A peculiaridade brasileira é outra: programas são secundários e o fundamento das alianças é a partilha dos benefícios do poder.
Não há resposta para o problema do crescimento, no Brasil, sem a ação
do governo, mas o governo está atolado na própria incompetência
gerencial, na indigência de ideias de seus formuladores de políticas e
num esquema pegajoso e sufocante de alianças políticas.
No Brasil, dizem especialistas, nenhum presidente pode governar sem
acordos, às vezes com parceiros da pior espécie. Pode ser. Em muitos
países coalizões são indispensáveis à operação do governo. Alianças, no
entanto, são em geral precedidas de algum entendimento a respeito de
objetivos e métodos. É o caso, em países da Europa, da formação de
gabinetes para enfrentar a crise fiscal e financeira.
A peculiaridade brasileira é outra: programas são secundários e o
fundamento das alianças é a partilha dos benefícios do poder. Não se
divide o governo como responsabilidade, mas como butim. Esse padrão se
fortaleceu com a disposição petista de aparelhar e lotear a máquina
federal. Nada mais natural, quando um partido chega ao Palácio do
Planalto com um projeto de poder e nenhum projeto real de governo.
Sem alianças em torno de um programa, o governo é forçado a negociar
com a base a votação de cada projeto, como se nenhuma ideia geral desse
um sentido comum às várias propostas. Não se pode sequer confiar na
aprovação da Lei de Diretrizes Orçamentárias, condicionada pelos
companheiros à adoção de um impropriamente chamado orçamento impositivo –
na prática, uma simples manobra para tornar obrigatória a liberação de
verbas para emendas.
A um governo com essas condições de funcionamento – e comandado por
uma presidente cada vez mais isolada – cabe a missão de promover a
mudanças necessárias para destravar a economia, aumentar seu potencial
de crescimento e impor ao País um ritmo de expansão mais parecido com o
dos emergentes mais dinâmicos.
Nenhuma tarefa importante será cumprida se a presidente Dilma
Rousseff e sua equipe forem incapazes de começar a arrumação das
próprias contas. Para isso será necessário desfazer a confusão de
incentivos temporários e permanentes, trocar as ações pontuais pelas
chamadas políticas horizontais e cortar o vínculo incestuoso entre o
Tesouro e os bancos controlados pela União.

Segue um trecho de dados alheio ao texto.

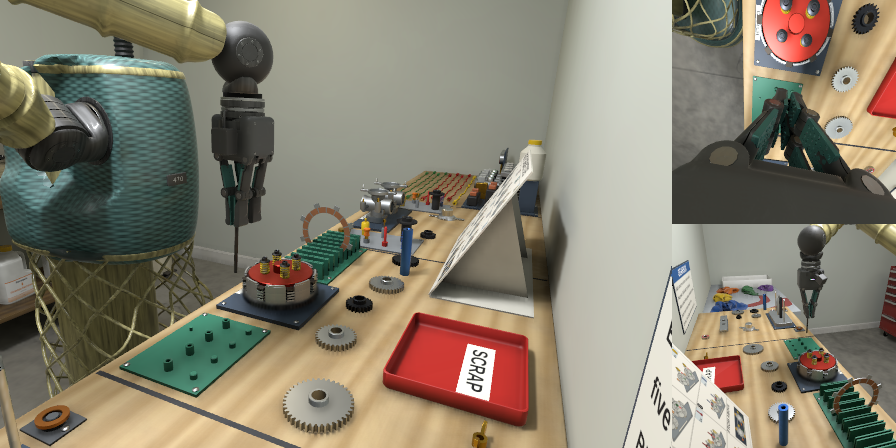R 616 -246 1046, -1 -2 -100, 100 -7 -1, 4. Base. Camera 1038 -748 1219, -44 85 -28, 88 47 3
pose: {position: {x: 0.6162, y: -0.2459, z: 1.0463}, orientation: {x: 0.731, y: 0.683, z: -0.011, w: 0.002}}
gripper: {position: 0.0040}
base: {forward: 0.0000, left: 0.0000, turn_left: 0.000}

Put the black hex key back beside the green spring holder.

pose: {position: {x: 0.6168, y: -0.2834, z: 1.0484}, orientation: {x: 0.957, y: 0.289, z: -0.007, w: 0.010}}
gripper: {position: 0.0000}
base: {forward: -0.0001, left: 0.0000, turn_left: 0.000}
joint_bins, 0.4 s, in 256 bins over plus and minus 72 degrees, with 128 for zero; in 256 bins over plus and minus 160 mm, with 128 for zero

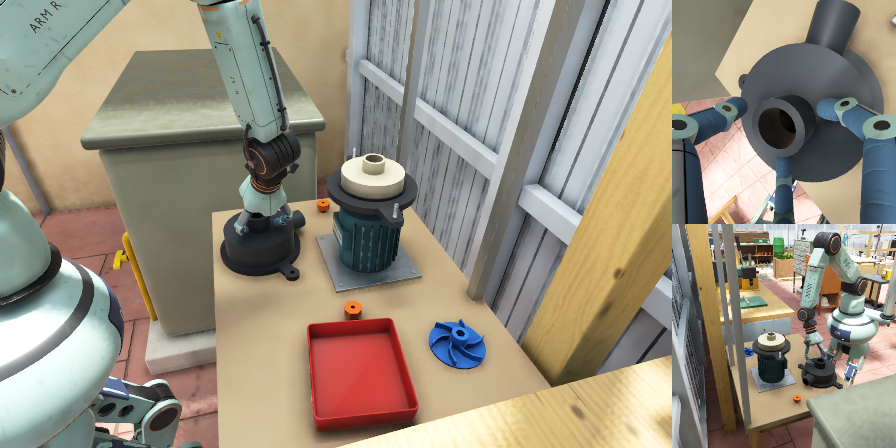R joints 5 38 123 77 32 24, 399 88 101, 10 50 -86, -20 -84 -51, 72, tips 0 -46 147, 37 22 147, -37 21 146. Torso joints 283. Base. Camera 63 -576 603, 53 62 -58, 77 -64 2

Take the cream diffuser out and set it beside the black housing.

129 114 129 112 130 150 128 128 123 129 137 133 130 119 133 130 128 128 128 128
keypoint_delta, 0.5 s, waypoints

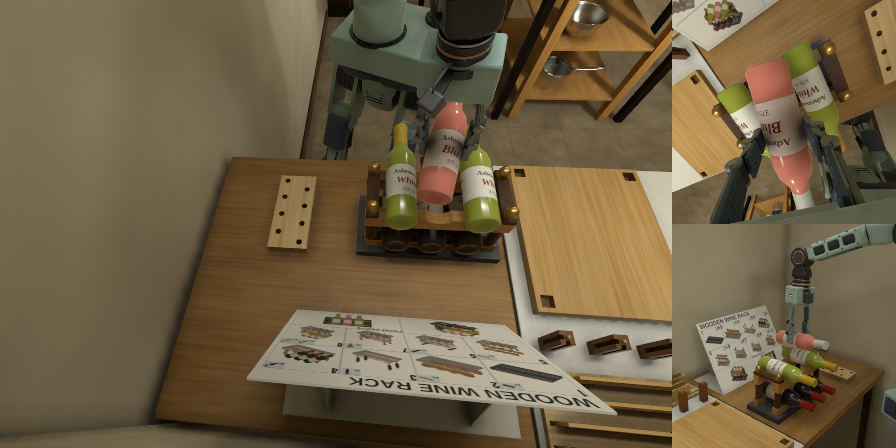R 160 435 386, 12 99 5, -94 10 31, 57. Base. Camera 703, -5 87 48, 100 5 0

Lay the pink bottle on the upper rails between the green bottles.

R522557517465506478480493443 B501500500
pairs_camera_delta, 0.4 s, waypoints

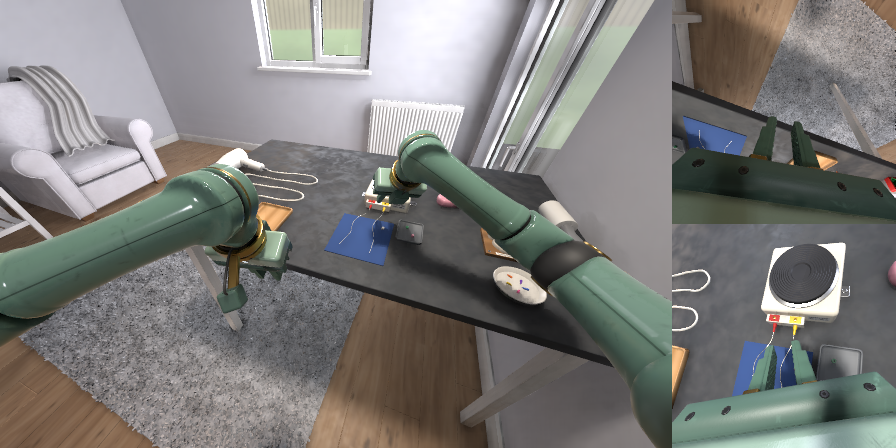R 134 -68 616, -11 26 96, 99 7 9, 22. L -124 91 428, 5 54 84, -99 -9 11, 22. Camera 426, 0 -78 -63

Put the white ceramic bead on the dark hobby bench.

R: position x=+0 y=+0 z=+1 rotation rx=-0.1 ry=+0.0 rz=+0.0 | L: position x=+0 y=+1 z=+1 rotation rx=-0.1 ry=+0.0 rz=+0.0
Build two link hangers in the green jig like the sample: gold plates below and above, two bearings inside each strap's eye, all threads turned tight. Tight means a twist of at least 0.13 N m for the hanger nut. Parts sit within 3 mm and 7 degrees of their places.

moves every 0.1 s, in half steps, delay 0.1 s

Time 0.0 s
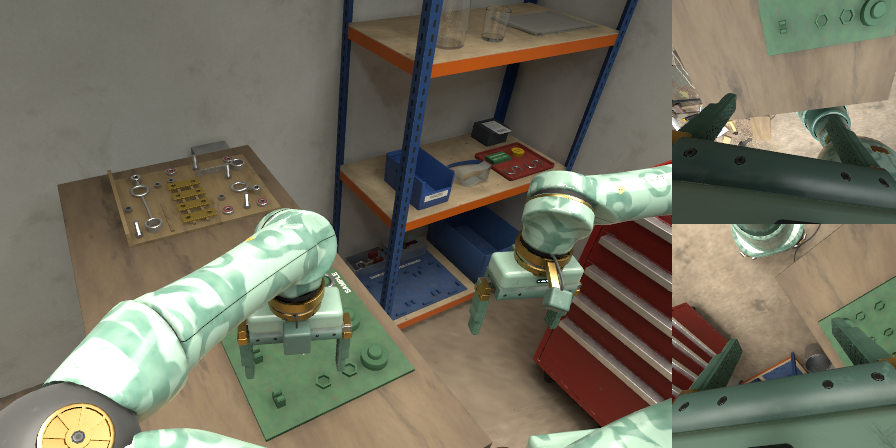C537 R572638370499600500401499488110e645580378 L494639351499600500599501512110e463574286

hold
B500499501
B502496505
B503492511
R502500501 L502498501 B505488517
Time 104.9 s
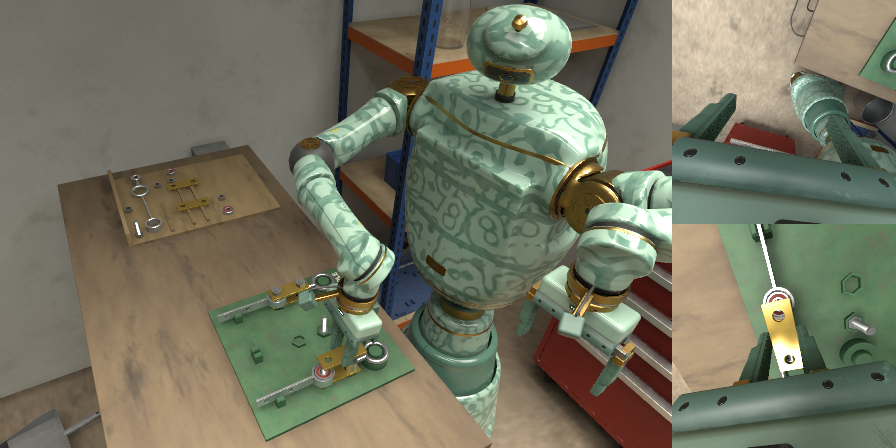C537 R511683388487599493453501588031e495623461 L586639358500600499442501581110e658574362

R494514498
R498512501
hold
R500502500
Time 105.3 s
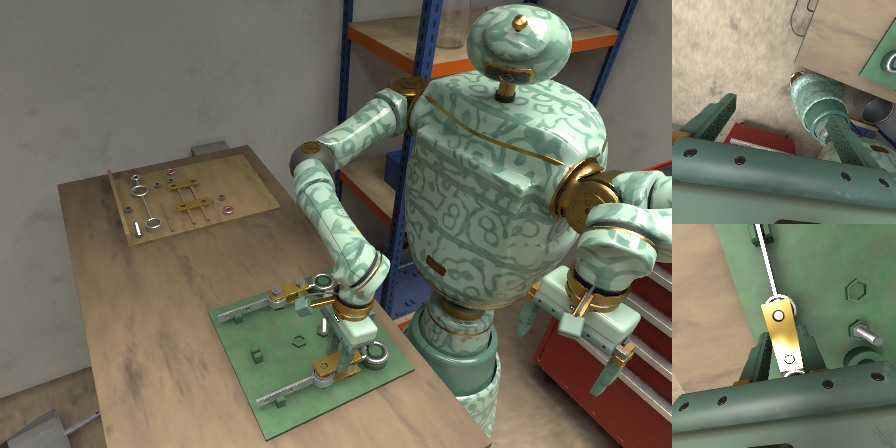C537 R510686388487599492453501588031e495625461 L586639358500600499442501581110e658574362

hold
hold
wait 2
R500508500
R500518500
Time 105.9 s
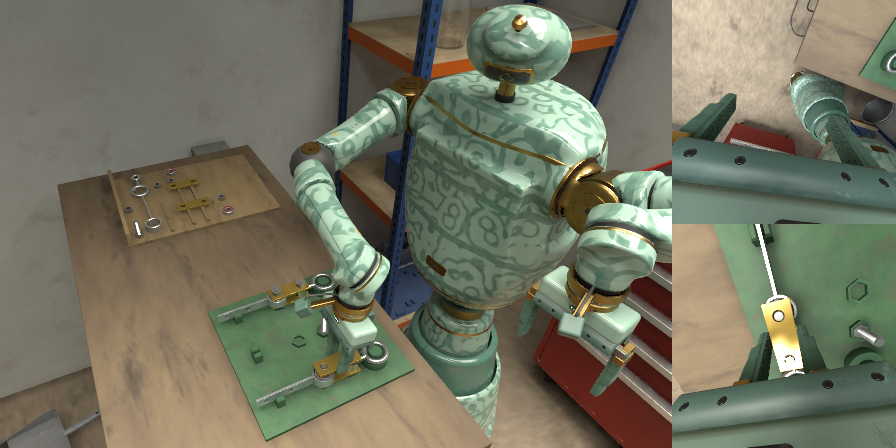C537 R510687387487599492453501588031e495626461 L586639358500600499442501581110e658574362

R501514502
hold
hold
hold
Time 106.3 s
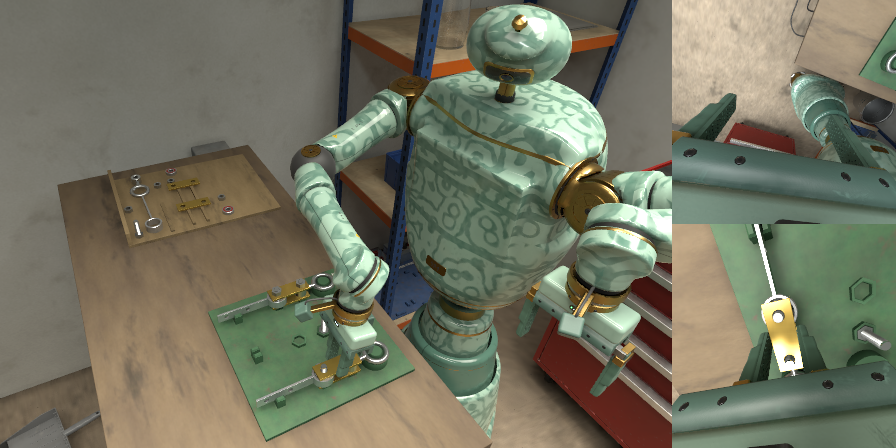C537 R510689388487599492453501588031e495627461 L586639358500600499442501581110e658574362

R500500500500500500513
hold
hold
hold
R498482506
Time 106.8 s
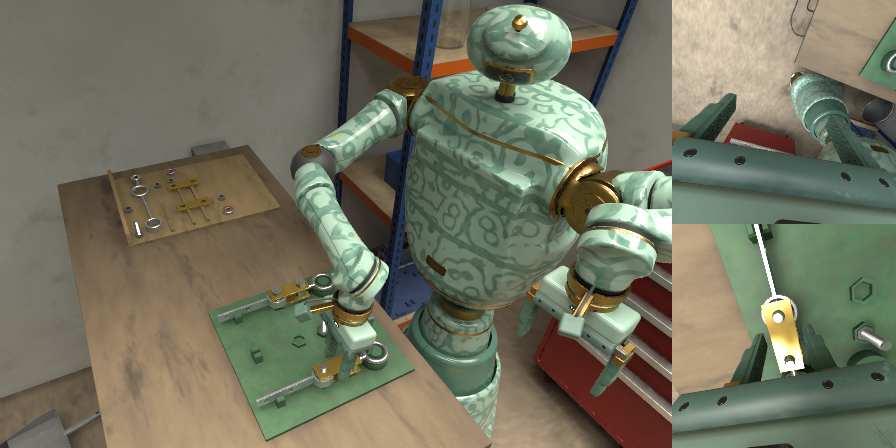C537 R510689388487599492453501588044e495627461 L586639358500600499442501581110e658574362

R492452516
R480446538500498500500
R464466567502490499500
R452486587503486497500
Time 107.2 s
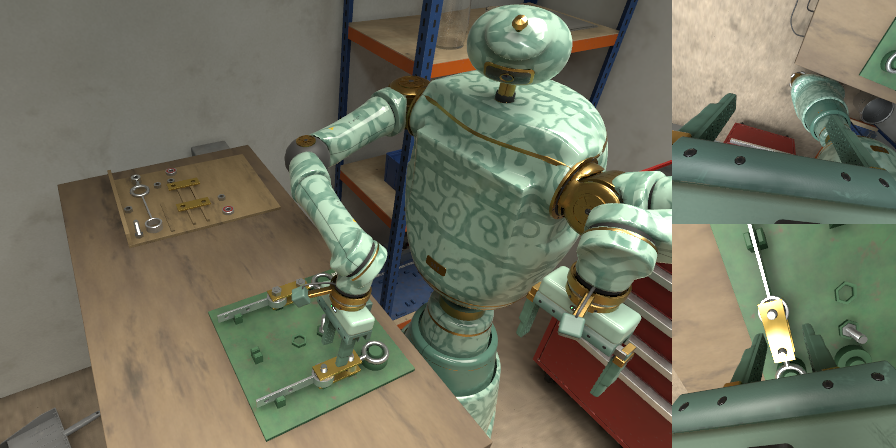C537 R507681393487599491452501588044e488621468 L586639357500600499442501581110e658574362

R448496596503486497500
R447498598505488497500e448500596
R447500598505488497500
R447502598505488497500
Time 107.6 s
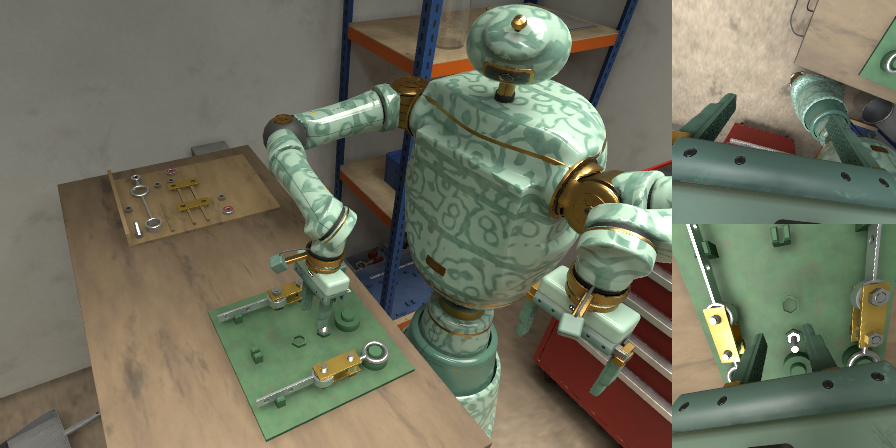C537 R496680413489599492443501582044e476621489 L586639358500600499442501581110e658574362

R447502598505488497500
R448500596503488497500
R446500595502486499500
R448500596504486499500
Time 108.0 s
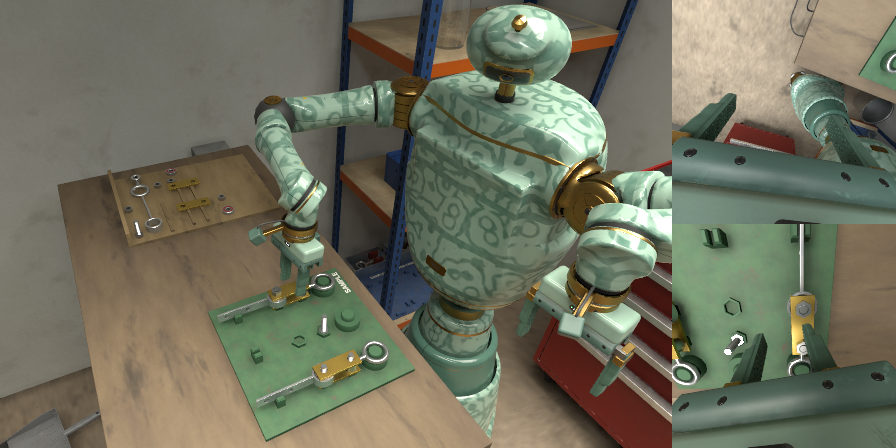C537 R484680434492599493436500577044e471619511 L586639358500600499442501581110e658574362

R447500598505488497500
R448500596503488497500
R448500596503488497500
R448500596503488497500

Tudo isso deverá ser apenas o começo de uma lista enorme de mudanças.
Elevar a eficiência na elaboração e na condução de projetos de
infraestrutura será outro desafio tão duro quanto urgente. Sem isso, até
como exportador de matérias-primas o País será cada vez menos
competitivo.
Que dirão dessa agenda os marqueteiros eleitorais da presidente?
Sem o governo nenhum problema se resolverá, mas o próprio governo é o primeiro problema.